Хотя богостроительская символика мирно прижилась в советской культуре, все же в новом контексте она несколько изменила свое значение. Это легко заметить, обратившись к уже упоминавшейся горьковской статье "Вперед и выше, комсомол!". Горький убеждает комсомольцев быть жесткими по отношению к "двуногим паразитам" людям, придерживающимся старых буржуазных индивидуалистических ценностей) и брать в качестве примера Павлика Морозова, пионера-героя, который донес на своею отца-кулака и был зверски убит за это. Иными словами, Горький поддерживает "бдительность", разжигаемую сталинскими судами, используя для этого язык и символику идеалистического мира в "Человеке".

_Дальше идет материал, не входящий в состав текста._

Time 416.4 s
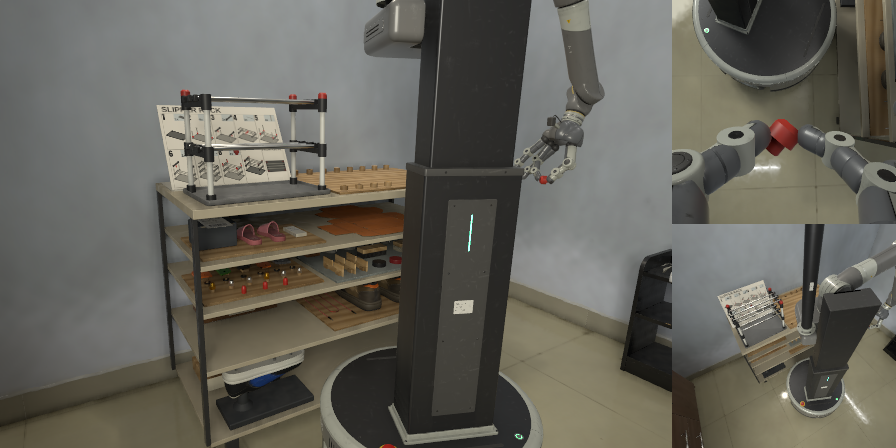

В годы первой пятилетки Горький защищал иные ценности, чем в более ранний, неоницшеанский период и в позднем своем творчестве. В статье 1928 года "О маленьких людях и о великой их работе" он выразил новый взгляд одного из бесчисленных маленьких людей а не богоподобного человека), кто вершит большие дела своими малыми, скромными усилиями59. Проповедуемый М. Горьким в это время идеал - идеал постепенных, количественных изменений - противостоит радикальным качественным изменениям "больших скачков".

Таким образом, можно сказать, что Горький приехал в Москву возглавить советскую литературу с багажом идей, наложивших неизгладимый отпечаток не только на соцреалистическую литературу, но и на всю советскую культуру. Но сам он явно был захвачен популярными идеями сталинизма и поменял свои идеалы, пересмотрев основополагающие ценнности. Для Горького, как и для многих других деятелей 1930-х годов, вопросы "Кто кого"", "Кто кому" и "Кто что" были абсолютно неразрешимыми, поскольку "кто", "кого" и "кому" были частями единого взаимосвязанного процесса, в котором были воедино увязаны художественная литература, миф, идеология, реальность, исполнители и исторические фигуры времени.